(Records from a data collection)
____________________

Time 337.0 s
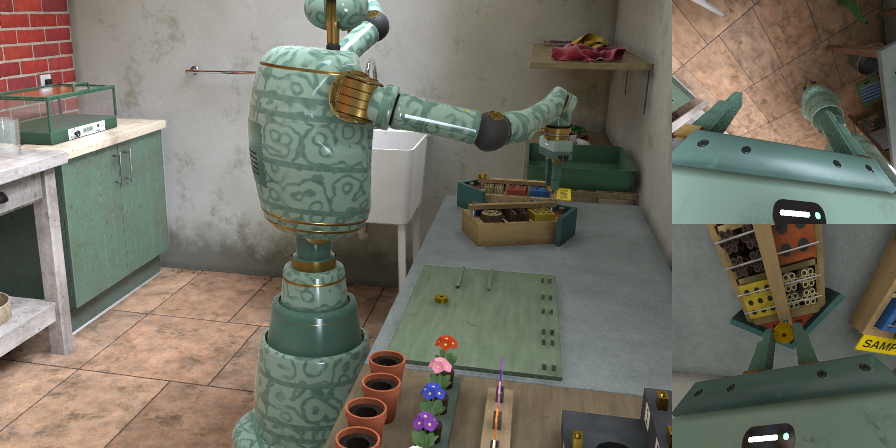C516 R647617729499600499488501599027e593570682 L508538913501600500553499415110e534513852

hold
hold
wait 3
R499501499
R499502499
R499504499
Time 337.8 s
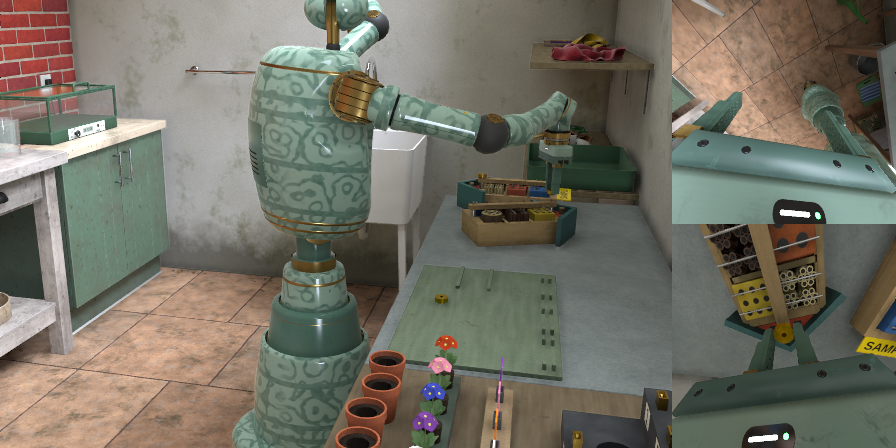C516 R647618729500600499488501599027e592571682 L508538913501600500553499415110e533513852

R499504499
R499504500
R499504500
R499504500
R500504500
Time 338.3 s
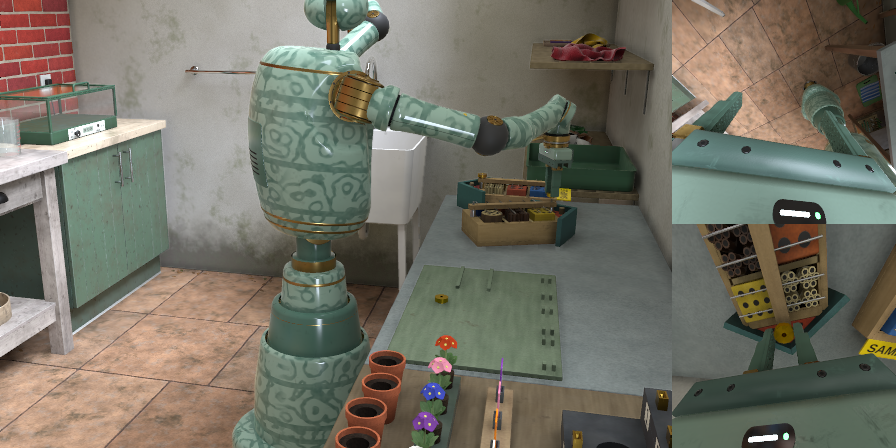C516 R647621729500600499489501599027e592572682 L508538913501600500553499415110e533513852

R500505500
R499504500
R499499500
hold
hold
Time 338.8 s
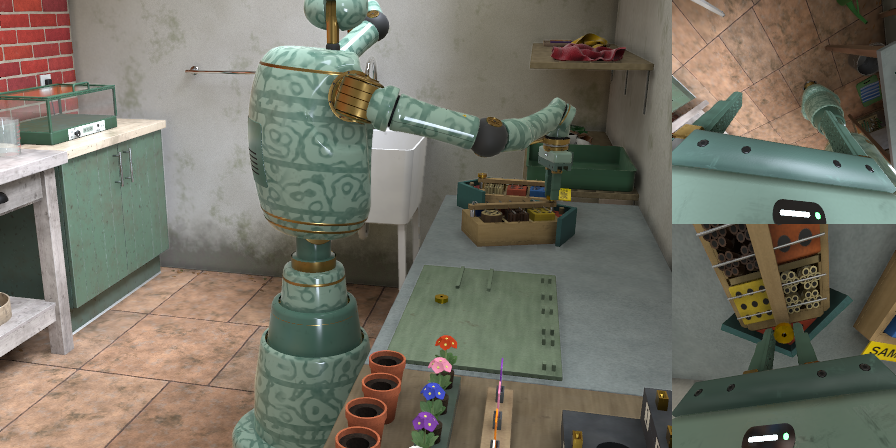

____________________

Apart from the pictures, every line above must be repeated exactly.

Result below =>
Time 337.0 s
C516 R647617729499600499488501599027e593570682 L508538913501600500553499415110e534513852

hold
hold
wait 3
R499501499
R499502499
R499504499
Time 337.8 s
C516 R647618729500600499488501599027e592571682 L508538913501600500553499415110e533513852

R499504499
R499504500
R499504500
R499504500
R500504500
Time 338.3 s
C516 R647621729500600499489501599027e592572682 L508538913501600500553499415110e533513852

R500505500
R499504500
R499499500
hold
hold
Time 338.8 s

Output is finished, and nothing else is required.